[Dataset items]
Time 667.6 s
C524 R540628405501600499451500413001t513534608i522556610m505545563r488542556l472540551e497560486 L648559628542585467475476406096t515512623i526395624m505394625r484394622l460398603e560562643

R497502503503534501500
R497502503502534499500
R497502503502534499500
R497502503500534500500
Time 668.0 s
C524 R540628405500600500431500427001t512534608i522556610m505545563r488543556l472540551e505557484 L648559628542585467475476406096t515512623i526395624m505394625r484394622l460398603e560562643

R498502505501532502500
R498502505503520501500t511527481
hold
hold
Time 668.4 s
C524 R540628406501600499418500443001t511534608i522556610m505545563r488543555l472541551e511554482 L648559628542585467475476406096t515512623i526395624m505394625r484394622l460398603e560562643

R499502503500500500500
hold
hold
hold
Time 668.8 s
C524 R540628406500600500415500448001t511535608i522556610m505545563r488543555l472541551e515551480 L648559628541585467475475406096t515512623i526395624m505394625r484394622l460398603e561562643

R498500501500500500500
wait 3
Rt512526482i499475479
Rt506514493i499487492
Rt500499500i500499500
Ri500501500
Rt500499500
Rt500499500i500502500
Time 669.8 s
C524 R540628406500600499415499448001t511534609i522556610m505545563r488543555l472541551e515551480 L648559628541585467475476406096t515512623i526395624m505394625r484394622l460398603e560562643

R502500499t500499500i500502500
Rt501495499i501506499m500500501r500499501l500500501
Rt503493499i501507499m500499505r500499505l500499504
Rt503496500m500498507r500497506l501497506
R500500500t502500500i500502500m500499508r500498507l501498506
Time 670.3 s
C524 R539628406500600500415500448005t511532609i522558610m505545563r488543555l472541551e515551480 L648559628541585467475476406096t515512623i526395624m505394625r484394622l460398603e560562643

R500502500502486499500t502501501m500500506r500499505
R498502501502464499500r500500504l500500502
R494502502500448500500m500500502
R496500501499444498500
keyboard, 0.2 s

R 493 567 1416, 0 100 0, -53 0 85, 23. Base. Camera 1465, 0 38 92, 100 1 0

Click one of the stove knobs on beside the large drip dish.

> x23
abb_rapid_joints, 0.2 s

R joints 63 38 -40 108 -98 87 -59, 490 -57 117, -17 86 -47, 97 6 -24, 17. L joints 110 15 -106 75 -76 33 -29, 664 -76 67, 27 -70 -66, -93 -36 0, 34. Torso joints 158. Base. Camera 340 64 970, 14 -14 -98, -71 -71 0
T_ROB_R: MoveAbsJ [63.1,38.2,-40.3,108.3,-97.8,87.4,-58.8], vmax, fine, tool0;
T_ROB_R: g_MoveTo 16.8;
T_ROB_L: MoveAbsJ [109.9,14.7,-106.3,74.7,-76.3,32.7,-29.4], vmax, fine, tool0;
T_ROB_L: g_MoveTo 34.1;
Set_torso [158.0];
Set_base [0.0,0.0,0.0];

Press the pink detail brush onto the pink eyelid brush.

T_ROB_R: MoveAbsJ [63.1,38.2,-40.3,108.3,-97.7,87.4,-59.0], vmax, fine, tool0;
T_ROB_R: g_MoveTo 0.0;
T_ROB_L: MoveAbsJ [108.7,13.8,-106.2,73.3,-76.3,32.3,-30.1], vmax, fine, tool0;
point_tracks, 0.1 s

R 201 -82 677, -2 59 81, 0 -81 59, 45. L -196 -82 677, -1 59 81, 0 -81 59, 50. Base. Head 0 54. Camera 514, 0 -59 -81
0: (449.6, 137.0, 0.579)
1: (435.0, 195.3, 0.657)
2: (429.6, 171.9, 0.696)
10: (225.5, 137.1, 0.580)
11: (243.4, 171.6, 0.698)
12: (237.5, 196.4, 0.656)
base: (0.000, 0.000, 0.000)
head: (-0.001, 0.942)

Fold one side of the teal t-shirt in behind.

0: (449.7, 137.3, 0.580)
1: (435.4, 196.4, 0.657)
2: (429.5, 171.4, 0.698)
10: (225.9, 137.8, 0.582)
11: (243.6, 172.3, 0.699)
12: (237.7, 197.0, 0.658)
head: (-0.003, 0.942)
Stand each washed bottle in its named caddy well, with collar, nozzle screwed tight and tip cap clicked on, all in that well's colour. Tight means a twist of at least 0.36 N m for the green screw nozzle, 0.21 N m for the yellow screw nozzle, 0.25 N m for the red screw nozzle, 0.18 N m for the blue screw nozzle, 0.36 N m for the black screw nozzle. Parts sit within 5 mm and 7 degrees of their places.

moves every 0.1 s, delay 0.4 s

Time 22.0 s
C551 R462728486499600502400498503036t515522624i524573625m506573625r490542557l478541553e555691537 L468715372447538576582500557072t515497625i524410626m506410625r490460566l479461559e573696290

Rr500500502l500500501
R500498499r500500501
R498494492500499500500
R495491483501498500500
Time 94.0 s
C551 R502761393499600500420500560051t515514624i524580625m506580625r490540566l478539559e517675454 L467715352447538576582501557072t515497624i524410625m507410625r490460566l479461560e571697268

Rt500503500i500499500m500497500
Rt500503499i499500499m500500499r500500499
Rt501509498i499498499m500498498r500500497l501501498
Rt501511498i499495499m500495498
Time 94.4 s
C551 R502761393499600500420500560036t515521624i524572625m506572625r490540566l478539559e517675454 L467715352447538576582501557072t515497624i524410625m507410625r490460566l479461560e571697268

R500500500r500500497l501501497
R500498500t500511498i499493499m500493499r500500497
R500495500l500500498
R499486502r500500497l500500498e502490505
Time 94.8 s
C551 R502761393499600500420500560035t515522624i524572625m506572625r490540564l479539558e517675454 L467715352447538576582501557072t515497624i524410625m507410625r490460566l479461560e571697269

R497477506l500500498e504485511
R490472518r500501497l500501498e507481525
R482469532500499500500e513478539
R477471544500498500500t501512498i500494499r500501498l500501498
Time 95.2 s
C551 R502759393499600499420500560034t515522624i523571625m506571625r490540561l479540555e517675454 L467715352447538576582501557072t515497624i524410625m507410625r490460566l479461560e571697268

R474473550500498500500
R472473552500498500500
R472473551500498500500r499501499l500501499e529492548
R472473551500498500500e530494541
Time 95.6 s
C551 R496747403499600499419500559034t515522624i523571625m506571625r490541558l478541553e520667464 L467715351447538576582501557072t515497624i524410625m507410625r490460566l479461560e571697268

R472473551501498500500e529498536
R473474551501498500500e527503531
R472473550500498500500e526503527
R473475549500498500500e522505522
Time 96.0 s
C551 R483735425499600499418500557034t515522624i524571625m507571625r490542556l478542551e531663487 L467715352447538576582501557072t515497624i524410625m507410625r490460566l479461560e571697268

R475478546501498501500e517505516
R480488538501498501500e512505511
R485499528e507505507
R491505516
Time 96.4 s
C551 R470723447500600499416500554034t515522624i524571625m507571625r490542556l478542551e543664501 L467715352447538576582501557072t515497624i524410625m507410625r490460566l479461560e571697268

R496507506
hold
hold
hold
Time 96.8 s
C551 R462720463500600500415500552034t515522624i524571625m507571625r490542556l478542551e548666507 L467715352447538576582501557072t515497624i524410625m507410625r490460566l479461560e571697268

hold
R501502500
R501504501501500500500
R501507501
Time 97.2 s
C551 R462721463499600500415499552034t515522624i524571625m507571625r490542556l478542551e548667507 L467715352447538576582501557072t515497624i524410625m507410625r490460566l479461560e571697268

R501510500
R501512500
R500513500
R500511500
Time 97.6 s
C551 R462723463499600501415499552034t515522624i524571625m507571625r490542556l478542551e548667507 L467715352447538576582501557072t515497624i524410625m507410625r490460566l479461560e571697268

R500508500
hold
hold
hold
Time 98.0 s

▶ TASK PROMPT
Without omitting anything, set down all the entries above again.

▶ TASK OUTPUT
Time 667.6 s
C524 R540628405501600499451500413001t513534608i522556610m505545563r488542556l472540551e497560486 L648559628542585467475476406096t515512623i526395624m505394625r484394622l460398603e560562643

R497502503503534501500
R497502503502534499500
R497502503502534499500
R497502503500534500500
Time 668.0 s
C524 R540628405500600500431500427001t512534608i522556610m505545563r488543556l472540551e505557484 L648559628542585467475476406096t515512623i526395624m505394625r484394622l460398603e560562643

R498502505501532502500
R498502505503520501500t511527481
hold
hold
Time 668.4 s
C524 R540628406501600499418500443001t511534608i522556610m505545563r488543555l472541551e511554482 L648559628542585467475476406096t515512623i526395624m505394625r484394622l460398603e560562643

R499502503500500500500
hold
hold
hold
Time 668.8 s
C524 R540628406500600500415500448001t511535608i522556610m505545563r488543555l472541551e515551480 L648559628541585467475475406096t515512623i526395624m505394625r484394622l460398603e561562643

R498500501500500500500
wait 3
Rt512526482i499475479
Rt506514493i499487492
Rt500499500i500499500
Ri500501500
Rt500499500
Rt500499500i500502500
Time 669.8 s
C524 R540628406500600499415499448001t511534609i522556610m505545563r488543555l472541551e515551480 L648559628541585467475476406096t515512623i526395624m505394625r484394622l460398603e560562643

R502500499t500499500i500502500
Rt501495499i501506499m500500501r500499501l500500501
Rt503493499i501507499m500499505r500499505l500499504
Rt503496500m500498507r500497506l501497506
R500500500t502500500i500502500m500499508r500498507l501498506
Time 670.3 s
C524 R539628406500600500415500448005t511532609i522558610m505545563r488543555l472541551e515551480 L648559628541585467475476406096t515512623i526395624m505394625r484394622l460398603e560562643

R500502500502486499500t502501501m500500506r500499505
R498502501502464499500r500500504l500500502
R494502502500448500500m500500502
R496500501499444498500
keyboard, 0.2 s

R 493 567 1416, 0 100 0, -53 0 85, 23. Base. Camera 1465, 0 38 92, 100 1 0

Click one of the stove knobs on beside the large drip dish.

> x23
abb_rapid_joints, 0.2 s

R joints 63 38 -40 108 -98 87 -59, 490 -57 117, -17 86 -47, 97 6 -24, 17. L joints 110 15 -106 75 -76 33 -29, 664 -76 67, 27 -70 -66, -93 -36 0, 34. Torso joints 158. Base. Camera 340 64 970, 14 -14 -98, -71 -71 0
T_ROB_R: MoveAbsJ [63.1,38.2,-40.3,108.3,-97.8,87.4,-58.8], vmax, fine, tool0;
T_ROB_R: g_MoveTo 16.8;
T_ROB_L: MoveAbsJ [109.9,14.7,-106.3,74.7,-76.3,32.7,-29.4], vmax, fine, tool0;
T_ROB_L: g_MoveTo 34.1;
Set_torso [158.0];
Set_base [0.0,0.0,0.0];

Press the pink detail brush onto the pink eyelid brush.

T_ROB_R: MoveAbsJ [63.1,38.2,-40.3,108.3,-97.7,87.4,-59.0], vmax, fine, tool0;
T_ROB_R: g_MoveTo 0.0;
T_ROB_L: MoveAbsJ [108.7,13.8,-106.2,73.3,-76.3,32.3,-30.1], vmax, fine, tool0;
point_tracks, 0.1 s

R 201 -82 677, -2 59 81, 0 -81 59, 45. L -196 -82 677, -1 59 81, 0 -81 59, 50. Base. Head 0 54. Camera 514, 0 -59 -81
0: (449.6, 137.0, 0.579)
1: (435.0, 195.3, 0.657)
2: (429.6, 171.9, 0.696)
10: (225.5, 137.1, 0.580)
11: (243.4, 171.6, 0.698)
12: (237.5, 196.4, 0.656)
base: (0.000, 0.000, 0.000)
head: (-0.001, 0.942)

Fold one side of the teal t-shirt in behind.

0: (449.7, 137.3, 0.580)
1: (435.4, 196.4, 0.657)
2: (429.5, 171.4, 0.698)
10: (225.9, 137.8, 0.582)
11: (243.6, 172.3, 0.699)
12: (237.7, 197.0, 0.658)
head: (-0.003, 0.942)
Stand each washed bottle in its named caddy well, with collar, nozzle screwed tight and tip cap clicked on, all in that well's colour. Tight means a twist of at least 0.36 N m for the green screw nozzle, 0.21 N m for the yellow screw nozzle, 0.25 N m for the red screw nozzle, 0.18 N m for the blue screw nozzle, 0.36 N m for the black screw nozzle. Parts sit within 5 mm and 7 degrees of their places.

moves every 0.1 s, delay 0.4 s

Time 22.0 s
C551 R462728486499600502400498503036t515522624i524573625m506573625r490542557l478541553e555691537 L468715372447538576582500557072t515497625i524410626m506410625r490460566l479461559e573696290

Rr500500502l500500501
R500498499r500500501
R498494492500499500500
R495491483501498500500
Time 94.0 s
C551 R502761393499600500420500560051t515514624i524580625m506580625r490540566l478539559e517675454 L467715352447538576582501557072t515497624i524410625m507410625r490460566l479461560e571697268

Rt500503500i500499500m500497500
Rt500503499i499500499m500500499r500500499
Rt501509498i499498499m500498498r500500497l501501498
Rt501511498i499495499m500495498
Time 94.4 s
C551 R502761393499600500420500560036t515521624i524572625m506572625r490540566l478539559e517675454 L467715352447538576582501557072t515497624i524410625m507410625r490460566l479461560e571697268

R500500500r500500497l501501497
R500498500t500511498i499493499m500493499r500500497
R500495500l500500498
R499486502r500500497l500500498e502490505
Time 94.8 s
C551 R502761393499600500420500560035t515522624i524572625m506572625r490540564l479539558e517675454 L467715352447538576582501557072t515497624i524410625m507410625r490460566l479461560e571697269

R497477506l500500498e504485511
R490472518r500501497l500501498e507481525
R482469532500499500500e513478539
R477471544500498500500t501512498i500494499r500501498l500501498
Time 95.2 s
C551 R502759393499600499420500560034t515522624i523571625m506571625r490540561l479540555e517675454 L467715352447538576582501557072t515497624i524410625m507410625r490460566l479461560e571697268

R474473550500498500500
R472473552500498500500
R472473551500498500500r499501499l500501499e529492548
R472473551500498500500e530494541
Time 95.6 s
C551 R496747403499600499419500559034t515522624i523571625m506571625r490541558l478541553e520667464 L467715351447538576582501557072t515497624i524410625m507410625r490460566l479461560e571697268

R472473551501498500500e529498536
R473474551501498500500e527503531
R472473550500498500500e526503527
R473475549500498500500e522505522
Time 96.0 s
C551 R483735425499600499418500557034t515522624i524571625m507571625r490542556l478542551e531663487 L467715352447538576582501557072t515497624i524410625m507410625r490460566l479461560e571697268

R475478546501498501500e517505516
R480488538501498501500e512505511
R485499528e507505507
R491505516
Time 96.4 s
C551 R470723447500600499416500554034t515522624i524571625m507571625r490542556l478542551e543664501 L467715352447538576582501557072t515497624i524410625m507410625r490460566l479461560e571697268

R496507506
hold
hold
hold
Time 96.8 s
C551 R462720463500600500415500552034t515522624i524571625m507571625r490542556l478542551e548666507 L467715352447538576582501557072t515497624i524410625m507410625r490460566l479461560e571697268

hold
R501502500
R501504501501500500500
R501507501
Time 97.2 s
C551 R462721463499600500415499552034t515522624i524571625m507571625r490542556l478542551e548667507 L467715352447538576582501557072t515497624i524410625m507410625r490460566l479461560e571697268

R501510500
R501512500
R500513500
R500511500
Time 97.6 s
C551 R462723463499600501415499552034t515522624i524571625m507571625r490542556l478542551e548667507 L467715352447538576582501557072t515497624i524410625m507410625r490460566l479461560e571697268

R500508500
hold
hold
hold
Time 98.0 s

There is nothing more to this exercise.